Added June 2, 2019.
From example 3.5.5, page 214 nonlinear pde’s by Lokenath Debnath, 3rd edition.
Solve for \(u(x,y)\) \begin {align*} u (x+y) u_x+u (x-y) u_y&=x^2+y^2 \end {align*}
with \(u=0\) on \(y=2 x\)
Mathematica ✓
ClearAll["Global`*"]; pde = u[x,y]*(x+y)*D[u[x, y], x] + u[x,y]*(x-y)*D[u[x, y], y] ==x^2+y^2; ic = u[x,2*x]==0; sol = AbsoluteTiming[TimeConstrained[DSolve[{pde,ic} ,u[x, y], {x, y}], 60*10]];
\begin {align*} & \left \{u(x,y)\to -\sqrt {\frac {2}{7}} \sqrt {2 x^2+3 x y-2 y^2}\right \}\\& \left \{u(x,y)\to \sqrt {\frac {2}{7}} \sqrt {2 x^2+3 x y-2 y^2}\right \}\\& \left \{u(x,y)\to -\sqrt {\frac {2}{7}} \sqrt {2 x^2+3 x y-2 y^2}\right \}\\& \left \{u(x,y)\to \sqrt {\frac {2}{7}} \sqrt {2 x^2+3 x y-2 y^2}\right \}\\ \end {align*}
Maple ✓
restart; pde :=u(x,y)*(x+y)*diff(u(x,y),x)+u(x,y)*(x-y)*diff(u(x,y),y)=x^2+y^2; cpu_time := timelimit(60*10,CodeTools[Usage](assign('sol',pdsolve(pde,u(x,y))),output='realtime'));
\[u \left ( x,y \right ) =-\sqrt {-{x}^{2}+2\,yx+{y}^{2}}\sqrt {{\frac {1}{-{x}^{2}+2\,yx+{y}^{2}} \left ( 2\,yx+{\it \_F1} \left ( -{\frac {1}{\sqrt {-{x}^{2}+2\,yx+{y}^{2}}}} \right ) \right ) }}\] Maple does not accept this form of Cauchy data
Hand solution
Solve \[ u\left ( x+y\right ) u_{x}+u\left ( x-y\right ) u_{y}=x^{2}+y^{2}\] With \(u=0\) on \(y=2x\). This solution follows the book method, but adds more details and more steps to make it more clear.

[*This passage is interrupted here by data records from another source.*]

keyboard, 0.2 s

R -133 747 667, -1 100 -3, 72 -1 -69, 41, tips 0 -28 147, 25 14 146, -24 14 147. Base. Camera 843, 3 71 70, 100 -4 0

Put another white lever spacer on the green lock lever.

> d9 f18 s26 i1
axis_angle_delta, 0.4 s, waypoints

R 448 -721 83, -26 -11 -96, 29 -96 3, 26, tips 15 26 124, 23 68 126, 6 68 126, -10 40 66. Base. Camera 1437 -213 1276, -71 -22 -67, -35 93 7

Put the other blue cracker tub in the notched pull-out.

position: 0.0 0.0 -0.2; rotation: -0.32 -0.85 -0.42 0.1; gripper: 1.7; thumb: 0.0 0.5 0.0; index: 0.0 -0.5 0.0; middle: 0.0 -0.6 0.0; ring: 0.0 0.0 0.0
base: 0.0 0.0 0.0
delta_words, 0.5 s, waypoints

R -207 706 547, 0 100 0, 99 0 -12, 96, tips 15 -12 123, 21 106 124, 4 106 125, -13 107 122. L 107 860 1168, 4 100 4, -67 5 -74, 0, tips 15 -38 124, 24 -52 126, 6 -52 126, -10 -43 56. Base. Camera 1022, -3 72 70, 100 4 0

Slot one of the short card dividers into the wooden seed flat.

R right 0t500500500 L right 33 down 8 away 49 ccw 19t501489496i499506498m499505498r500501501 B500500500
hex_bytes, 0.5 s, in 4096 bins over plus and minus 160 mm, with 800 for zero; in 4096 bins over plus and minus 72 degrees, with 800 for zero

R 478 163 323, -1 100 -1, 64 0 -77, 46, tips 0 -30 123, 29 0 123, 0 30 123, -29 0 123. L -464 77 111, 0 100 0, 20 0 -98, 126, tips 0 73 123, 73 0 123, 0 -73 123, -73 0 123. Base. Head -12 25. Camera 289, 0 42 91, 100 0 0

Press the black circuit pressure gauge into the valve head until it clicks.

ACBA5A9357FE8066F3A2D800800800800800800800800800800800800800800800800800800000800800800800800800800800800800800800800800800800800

The following method works only when we can find two equations when the sum of the coefficients is zero. We see that\begin {align} ydx+xdy-udu & =y\left ( u\left ( x+y\right ) \right ) +x\left ( u\left ( x-y\right ) \right ) -u\left ( x^{2}+y^{2}\right ) \nonumber \\ & =yux+y^{2}u+x^{2}u-yxu-ux^{2}-y^{2}u\nonumber \\ & =0\tag {1} \end {align}
But we need one more equation. We see that\begin {align} xdx-ydy-udu & =x\left ( u\left ( x+y\right ) \right ) -y\left ( u\left ( x-y\right ) \right ) -u\left ( x^{2}+y^{2}\right ) \nonumber \\ & =ux^{2}+uxy-yux+y^{2}u-ux^{2}-y^{2}u\nonumber \\ & =0\tag {2} \end {align}
Now we just Integrate (1,2). Rewriting (1) as\begin {align} ydx+xdy-udu & =0\nonumber \\ d\left ( xy-\frac {1}{2}u^{2}\right ) & =0\tag {1A} \end {align}
And rewriting (2) as\begin {align} xdx-ydy-udu & =0\nonumber \\ d\left ( \frac {1}{2}\left ( x^{2}-y^{2}-u^{2}\right ) \right ) & =0\tag {2A} \end {align}
Then integrating (1A,2A) now gives\begin {align} xy-\frac {1}{2}u^{2} & =C_{1}\tag {1C}\\ \frac {1}{2}\left ( x^{2}-y^{2}-u^{2}\right ) & =C_{2}\tag {2C} \end {align}
Since \(u=0\) on \(y=2x\), then the above becomes\begin {align*} x\left ( 2x\right ) & =C_{1}\\ \frac {1}{2}\left ( x^{2}-\left ( 2x\right ) ^{2}\right ) & =C_{2} \end {align*}
Or \begin {align*} 2x^{2} & =C_{1}\\ -\frac {3}{2}x^{2} & =C_{2} \end {align*}
Or \(\frac {C_{1}}{C_{2}}=\frac {2x^{2}}{-\frac {3}{2}x^{2}}=-\frac {4}{3}\). Hence \(-4C_{2}=3C_{1}\). Using this on (1C,2C) gives\begin {align*} -4\left ( \frac {1}{2}\left ( x^{2}-y^{2}-u^{2}\right ) \right ) & =3\left ( xy-\frac {1}{2}u^{2}\right ) \\ -2\left ( x^{2}-y^{2}-u^{2}\right ) & =3xy-\frac {3}{2}u^{2}\\ -2x^{2}+2y^{2}+2u^{2} & =3xy-\frac {3}{2}u^{2}\\ u^{2}\left ( 2+\frac {3}{2}\right ) & =3xy+2x^{2}-2y^{2}\\ \frac {7}{2}u^{2} & =3xy+2x^{2}-2y^{2} \end {align*}
Hence the solution is\[ u\left ( x,y\right ) =\pm \sqrt {\frac {2}{7}\left ( 3xy+2x^{2}-2y^{2}\right ) }\]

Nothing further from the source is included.